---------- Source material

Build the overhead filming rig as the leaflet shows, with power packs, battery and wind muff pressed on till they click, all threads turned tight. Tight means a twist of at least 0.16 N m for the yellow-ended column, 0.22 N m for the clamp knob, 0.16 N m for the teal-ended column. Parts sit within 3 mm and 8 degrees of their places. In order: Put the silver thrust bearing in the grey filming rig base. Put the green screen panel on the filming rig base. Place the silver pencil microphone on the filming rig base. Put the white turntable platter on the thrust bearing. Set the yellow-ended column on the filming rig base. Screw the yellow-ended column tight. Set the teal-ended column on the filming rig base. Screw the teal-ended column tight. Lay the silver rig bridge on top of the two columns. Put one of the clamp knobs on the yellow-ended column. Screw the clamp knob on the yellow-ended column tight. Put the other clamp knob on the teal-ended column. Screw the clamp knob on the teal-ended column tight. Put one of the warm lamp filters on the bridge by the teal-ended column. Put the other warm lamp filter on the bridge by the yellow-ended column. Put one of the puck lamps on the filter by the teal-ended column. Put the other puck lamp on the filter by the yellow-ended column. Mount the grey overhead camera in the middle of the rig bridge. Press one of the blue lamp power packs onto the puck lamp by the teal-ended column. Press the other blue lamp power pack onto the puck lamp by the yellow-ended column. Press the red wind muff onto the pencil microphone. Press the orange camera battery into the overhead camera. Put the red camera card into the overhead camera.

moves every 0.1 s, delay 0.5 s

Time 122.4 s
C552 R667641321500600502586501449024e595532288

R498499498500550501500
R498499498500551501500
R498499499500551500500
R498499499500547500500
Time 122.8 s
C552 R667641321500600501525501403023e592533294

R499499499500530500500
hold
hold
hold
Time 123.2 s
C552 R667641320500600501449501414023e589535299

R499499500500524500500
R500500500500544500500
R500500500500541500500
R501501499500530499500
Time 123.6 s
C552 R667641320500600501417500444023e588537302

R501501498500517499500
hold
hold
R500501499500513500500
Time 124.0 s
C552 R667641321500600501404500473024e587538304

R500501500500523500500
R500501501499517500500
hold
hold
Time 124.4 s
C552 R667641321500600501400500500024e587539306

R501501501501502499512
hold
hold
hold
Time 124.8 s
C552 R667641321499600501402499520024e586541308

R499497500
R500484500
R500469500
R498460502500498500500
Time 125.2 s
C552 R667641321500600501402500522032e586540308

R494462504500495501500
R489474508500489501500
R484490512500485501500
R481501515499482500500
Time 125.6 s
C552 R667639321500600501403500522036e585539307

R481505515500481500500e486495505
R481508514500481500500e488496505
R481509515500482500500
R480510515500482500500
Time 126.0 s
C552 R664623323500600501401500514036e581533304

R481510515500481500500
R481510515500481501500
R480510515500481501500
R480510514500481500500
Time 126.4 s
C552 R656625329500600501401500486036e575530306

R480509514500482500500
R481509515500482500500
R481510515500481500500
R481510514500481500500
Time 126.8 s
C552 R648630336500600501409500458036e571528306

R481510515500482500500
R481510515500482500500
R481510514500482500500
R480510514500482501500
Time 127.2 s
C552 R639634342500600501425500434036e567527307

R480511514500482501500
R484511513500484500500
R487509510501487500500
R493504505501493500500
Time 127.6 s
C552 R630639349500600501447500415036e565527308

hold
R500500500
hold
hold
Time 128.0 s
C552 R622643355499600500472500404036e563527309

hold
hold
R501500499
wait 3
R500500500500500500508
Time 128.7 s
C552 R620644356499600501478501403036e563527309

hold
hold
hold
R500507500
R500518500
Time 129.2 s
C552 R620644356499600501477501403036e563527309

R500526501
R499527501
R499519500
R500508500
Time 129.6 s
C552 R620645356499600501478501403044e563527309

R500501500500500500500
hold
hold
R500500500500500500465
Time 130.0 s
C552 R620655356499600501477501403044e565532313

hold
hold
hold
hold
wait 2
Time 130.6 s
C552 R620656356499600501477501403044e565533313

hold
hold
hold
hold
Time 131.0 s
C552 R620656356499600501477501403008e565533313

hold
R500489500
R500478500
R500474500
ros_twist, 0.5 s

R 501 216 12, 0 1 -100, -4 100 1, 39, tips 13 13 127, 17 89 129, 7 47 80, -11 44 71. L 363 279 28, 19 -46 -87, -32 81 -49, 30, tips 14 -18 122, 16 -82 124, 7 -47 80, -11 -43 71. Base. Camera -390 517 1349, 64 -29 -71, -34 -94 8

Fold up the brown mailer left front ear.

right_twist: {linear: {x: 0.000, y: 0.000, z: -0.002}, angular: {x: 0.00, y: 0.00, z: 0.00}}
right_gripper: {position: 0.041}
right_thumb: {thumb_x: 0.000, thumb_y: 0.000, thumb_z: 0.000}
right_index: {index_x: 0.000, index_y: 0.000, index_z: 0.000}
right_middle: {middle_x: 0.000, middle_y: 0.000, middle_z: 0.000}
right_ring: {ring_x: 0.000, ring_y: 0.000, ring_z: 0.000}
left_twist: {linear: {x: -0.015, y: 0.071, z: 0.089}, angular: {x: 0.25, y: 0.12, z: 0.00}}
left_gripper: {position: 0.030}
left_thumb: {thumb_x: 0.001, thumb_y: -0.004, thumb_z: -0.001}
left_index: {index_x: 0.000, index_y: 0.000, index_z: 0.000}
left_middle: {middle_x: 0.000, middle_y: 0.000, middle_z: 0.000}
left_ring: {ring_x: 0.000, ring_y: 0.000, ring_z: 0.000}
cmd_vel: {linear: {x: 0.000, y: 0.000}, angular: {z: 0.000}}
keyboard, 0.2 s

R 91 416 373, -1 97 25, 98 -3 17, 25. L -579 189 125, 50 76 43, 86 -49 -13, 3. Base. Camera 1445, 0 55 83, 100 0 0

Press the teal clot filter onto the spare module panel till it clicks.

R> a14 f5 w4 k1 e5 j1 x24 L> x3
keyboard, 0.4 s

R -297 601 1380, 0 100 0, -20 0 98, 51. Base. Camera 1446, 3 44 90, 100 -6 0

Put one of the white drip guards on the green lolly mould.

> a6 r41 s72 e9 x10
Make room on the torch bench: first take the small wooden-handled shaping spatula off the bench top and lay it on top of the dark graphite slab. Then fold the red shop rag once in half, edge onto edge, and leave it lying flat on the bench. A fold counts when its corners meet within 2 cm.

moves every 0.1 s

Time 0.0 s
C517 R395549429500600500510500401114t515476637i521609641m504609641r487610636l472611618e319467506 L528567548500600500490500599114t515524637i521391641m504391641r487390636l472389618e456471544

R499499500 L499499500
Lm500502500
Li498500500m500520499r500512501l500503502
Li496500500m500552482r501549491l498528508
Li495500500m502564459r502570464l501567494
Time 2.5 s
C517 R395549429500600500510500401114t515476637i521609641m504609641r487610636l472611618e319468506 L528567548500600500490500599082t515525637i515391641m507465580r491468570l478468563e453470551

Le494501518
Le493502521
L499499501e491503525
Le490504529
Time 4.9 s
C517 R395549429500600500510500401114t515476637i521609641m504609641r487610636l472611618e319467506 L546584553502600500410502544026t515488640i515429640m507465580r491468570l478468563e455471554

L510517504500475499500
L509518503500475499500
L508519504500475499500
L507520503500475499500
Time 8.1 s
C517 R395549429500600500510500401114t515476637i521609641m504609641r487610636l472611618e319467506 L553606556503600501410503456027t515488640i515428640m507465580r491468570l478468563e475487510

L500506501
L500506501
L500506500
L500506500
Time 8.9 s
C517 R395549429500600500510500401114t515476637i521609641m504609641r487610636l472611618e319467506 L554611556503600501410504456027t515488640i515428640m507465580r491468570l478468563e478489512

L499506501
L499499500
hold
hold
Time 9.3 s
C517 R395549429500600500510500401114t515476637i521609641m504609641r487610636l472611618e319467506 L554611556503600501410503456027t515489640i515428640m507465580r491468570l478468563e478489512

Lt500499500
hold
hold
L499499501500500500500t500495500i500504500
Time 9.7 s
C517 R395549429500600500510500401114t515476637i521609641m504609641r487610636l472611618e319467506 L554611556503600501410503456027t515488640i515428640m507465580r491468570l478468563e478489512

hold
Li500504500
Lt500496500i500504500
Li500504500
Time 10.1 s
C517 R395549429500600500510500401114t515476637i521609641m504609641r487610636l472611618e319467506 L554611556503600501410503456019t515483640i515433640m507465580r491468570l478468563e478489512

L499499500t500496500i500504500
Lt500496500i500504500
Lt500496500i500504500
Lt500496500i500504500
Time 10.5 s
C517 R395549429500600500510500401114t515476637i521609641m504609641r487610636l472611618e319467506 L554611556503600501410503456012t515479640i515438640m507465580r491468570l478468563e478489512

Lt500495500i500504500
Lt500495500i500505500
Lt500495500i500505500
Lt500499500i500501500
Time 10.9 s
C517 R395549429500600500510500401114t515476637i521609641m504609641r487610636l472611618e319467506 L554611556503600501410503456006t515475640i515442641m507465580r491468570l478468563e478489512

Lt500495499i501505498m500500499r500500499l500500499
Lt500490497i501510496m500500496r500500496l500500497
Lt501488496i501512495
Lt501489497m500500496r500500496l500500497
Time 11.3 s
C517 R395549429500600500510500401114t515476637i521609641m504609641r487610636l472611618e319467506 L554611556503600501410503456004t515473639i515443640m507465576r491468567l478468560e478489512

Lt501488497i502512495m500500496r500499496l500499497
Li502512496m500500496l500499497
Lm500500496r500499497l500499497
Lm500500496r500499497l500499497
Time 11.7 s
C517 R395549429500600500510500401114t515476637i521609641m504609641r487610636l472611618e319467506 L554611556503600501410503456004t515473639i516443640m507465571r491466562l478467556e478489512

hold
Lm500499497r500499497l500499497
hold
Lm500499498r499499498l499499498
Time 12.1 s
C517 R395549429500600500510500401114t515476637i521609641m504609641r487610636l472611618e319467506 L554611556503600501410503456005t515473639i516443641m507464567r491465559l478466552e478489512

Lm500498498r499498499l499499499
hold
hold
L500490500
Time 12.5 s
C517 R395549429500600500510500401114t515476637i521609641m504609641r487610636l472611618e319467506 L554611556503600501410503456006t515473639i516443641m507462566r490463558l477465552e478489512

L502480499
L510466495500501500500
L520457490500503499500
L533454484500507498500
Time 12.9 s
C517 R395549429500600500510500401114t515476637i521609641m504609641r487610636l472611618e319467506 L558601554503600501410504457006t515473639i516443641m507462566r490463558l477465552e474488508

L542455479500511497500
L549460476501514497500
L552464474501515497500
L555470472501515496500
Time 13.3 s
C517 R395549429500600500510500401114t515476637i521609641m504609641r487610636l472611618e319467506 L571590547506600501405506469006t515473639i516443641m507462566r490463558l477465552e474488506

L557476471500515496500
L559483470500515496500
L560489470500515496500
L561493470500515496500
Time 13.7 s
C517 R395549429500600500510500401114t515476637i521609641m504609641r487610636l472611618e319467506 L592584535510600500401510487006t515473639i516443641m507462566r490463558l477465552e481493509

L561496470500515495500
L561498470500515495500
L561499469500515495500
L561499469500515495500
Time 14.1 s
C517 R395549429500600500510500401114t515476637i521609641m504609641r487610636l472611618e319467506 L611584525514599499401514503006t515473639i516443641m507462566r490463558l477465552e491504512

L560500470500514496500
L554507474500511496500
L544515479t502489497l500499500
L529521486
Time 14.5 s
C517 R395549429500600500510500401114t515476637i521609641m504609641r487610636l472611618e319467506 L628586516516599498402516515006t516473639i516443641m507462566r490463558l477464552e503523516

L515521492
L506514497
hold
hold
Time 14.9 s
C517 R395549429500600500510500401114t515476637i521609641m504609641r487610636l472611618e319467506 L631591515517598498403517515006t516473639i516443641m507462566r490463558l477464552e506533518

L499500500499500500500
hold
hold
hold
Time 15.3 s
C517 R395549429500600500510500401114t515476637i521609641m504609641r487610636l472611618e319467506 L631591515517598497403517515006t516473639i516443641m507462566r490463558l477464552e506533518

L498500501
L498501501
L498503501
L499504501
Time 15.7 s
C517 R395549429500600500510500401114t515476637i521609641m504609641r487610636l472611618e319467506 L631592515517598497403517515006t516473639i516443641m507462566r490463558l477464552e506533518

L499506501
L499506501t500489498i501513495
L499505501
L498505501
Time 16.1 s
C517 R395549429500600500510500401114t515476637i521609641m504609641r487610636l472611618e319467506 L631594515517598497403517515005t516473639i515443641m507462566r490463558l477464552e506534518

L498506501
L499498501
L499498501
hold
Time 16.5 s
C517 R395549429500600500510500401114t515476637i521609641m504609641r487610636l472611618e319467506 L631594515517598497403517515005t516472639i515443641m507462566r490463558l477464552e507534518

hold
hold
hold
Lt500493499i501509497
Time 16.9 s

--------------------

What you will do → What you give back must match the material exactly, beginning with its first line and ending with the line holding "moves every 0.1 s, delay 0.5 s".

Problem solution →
Build the overhead filming rig as the leaflet shows, with power packs, battery and wind muff pressed on till they click, all threads turned tight. Tight means a twist of at least 0.16 N m for the yellow-ended column, 0.22 N m for the clamp knob, 0.16 N m for the teal-ended column. Parts sit within 3 mm and 8 degrees of their places. In order: Put the silver thrust bearing in the grey filming rig base. Put the green screen panel on the filming rig base. Place the silver pencil microphone on the filming rig base. Put the white turntable platter on the thrust bearing. Set the yellow-ended column on the filming rig base. Screw the yellow-ended column tight. Set the teal-ended column on the filming rig base. Screw the teal-ended column tight. Lay the silver rig bridge on top of the two columns. Put one of the clamp knobs on the yellow-ended column. Screw the clamp knob on the yellow-ended column tight. Put the other clamp knob on the teal-ended column. Screw the clamp knob on the teal-ended column tight. Put one of the warm lamp filters on the bridge by the teal-ended column. Put the other warm lamp filter on the bridge by the yellow-ended column. Put one of the puck lamps on the filter by the teal-ended column. Put the other puck lamp on the filter by the yellow-ended column. Mount the grey overhead camera in the middle of the rig bridge. Press one of the blue lamp power packs onto the puck lamp by the teal-ended column. Press the other blue lamp power pack onto the puck lamp by the yellow-ended column. Press the red wind muff onto the pencil microphone. Press the orange camera battery into the overhead camera. Put the red camera card into the overhead camera.

moves every 0.1 s, delay 0.5 s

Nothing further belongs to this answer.